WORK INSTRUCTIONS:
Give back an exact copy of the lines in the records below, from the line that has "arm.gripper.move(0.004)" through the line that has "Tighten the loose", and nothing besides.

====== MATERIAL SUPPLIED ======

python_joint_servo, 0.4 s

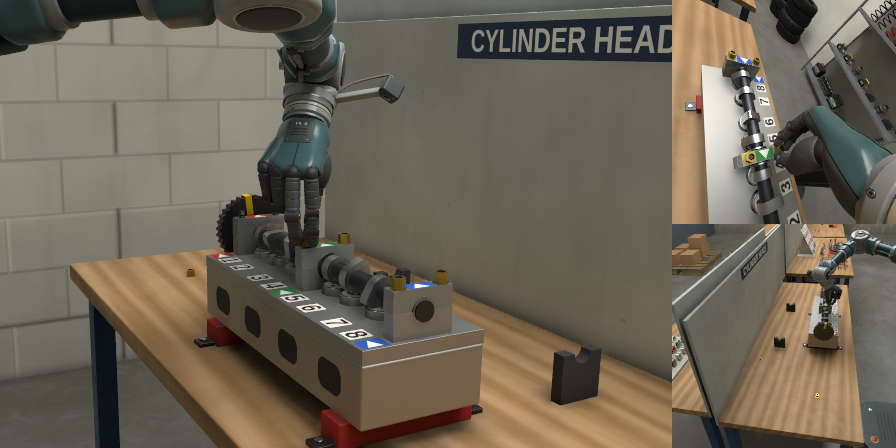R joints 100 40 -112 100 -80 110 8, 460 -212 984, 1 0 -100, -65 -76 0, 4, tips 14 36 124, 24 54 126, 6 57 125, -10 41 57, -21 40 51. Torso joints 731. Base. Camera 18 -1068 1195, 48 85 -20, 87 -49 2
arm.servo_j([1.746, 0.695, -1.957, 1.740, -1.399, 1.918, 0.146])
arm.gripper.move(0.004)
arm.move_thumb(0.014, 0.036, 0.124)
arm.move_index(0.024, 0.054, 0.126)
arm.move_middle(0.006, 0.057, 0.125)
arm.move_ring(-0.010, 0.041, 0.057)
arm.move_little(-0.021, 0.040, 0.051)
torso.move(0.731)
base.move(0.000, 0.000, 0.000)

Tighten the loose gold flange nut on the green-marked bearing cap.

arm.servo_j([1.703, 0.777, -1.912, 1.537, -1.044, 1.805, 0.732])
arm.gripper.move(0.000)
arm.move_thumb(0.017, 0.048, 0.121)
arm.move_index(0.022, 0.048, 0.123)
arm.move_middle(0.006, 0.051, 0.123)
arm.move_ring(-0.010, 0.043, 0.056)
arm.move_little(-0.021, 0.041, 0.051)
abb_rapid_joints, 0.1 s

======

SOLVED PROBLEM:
arm.gripper.move(0.004)
arm.move_thumb(0.014, 0.036, 0.124)
arm.move_index(0.024, 0.054, 0.126)
arm.move_middle(0.006, 0.057, 0.125)
arm.move_ring(-0.010, 0.041, 0.057)
arm.move_little(-0.021, 0.040, 0.051)
torso.move(0.731)
base.move(0.000, 0.000, 0.000)

Tighten the loose gold flange nut on the green-marked bearing cap.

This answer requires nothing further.